On dit même que François 1er, perdu, y séjourna en son temps, recueilli par un paysan…
Mais ce n’était pas nou, puisque on s’installera à cet endroit seulement en 1992, en reprenant l’exploitation familiale déjà orientée vers les chèvres et le fromage, bénéficiant ainsi d’une expérience d’élevage et de transformation traditionnelle.
Au fil du temps le troupeau s’étoffera pour passer de 40 à 90 chèvres, sur une surface de 25 ha dont seulement 5 sont labourables, le reste étant constitué de prairies naturelles et de parcours arbustifs en pente, adorés des chèvres mais interdits de tracteur…
Le travail des parcelles dans ces conditions reste donc peu mécanisé, économe en énergie fossile : à part la récolte de foin et une culture d’orge pour les chèvres, l’essentiel des tâches extérieures se fait manuellement avec une mention « musculation assurée » à l’entretien des clôtures.
20 ha de bois de feuillus complètent la surface disponible aux chèvres, gardées sur cet espace non clôturé.
Une bonne installation de traite apporte un repos relatif et permet une attention particulière aux animaux. Le travail de fromagerie demande une grande rigueur : oui aux normes officielles, sans dérives hygiénistes, observation et intuition pour développer des flores lactiques et d’affinage autochtones et stables, à l’origine de la saveur du fromage.
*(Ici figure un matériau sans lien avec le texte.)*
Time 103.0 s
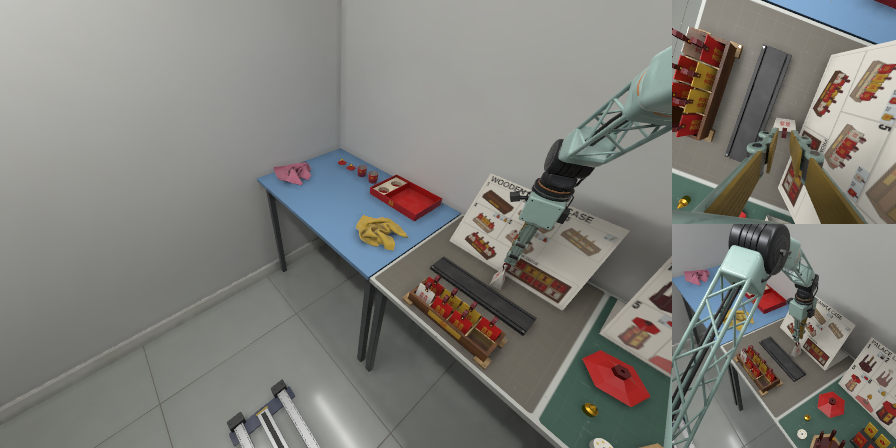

Notre qualité de vie passe aussi par un aménagement des conditions de travail : nous avons pu pérenniser un emploi en embauchant une jeune salariée sur 4 /5 de temps, ce qui nous permet de prendre quelques vacances. Un jeune apprenti en formation BTS agricole vient compléter l’équipe, ainsi nous partageons savoirs et bonne humeur !
Une modeste expérience d’accueil vient s’ajouter à notre activité : nous recevons quelques ½ journées par an des jeunes de sessad, organisme porteur de projets de réinsertion, en compagnie d’un animateur, sur un objectif pédagogique annuel.
Le travail concret sur une ferme semble donner à ces jeunes un enracinement bien utile à leur équilibre .Le partenariat agriculteurs/travailleurs sociaux est peut être à développer.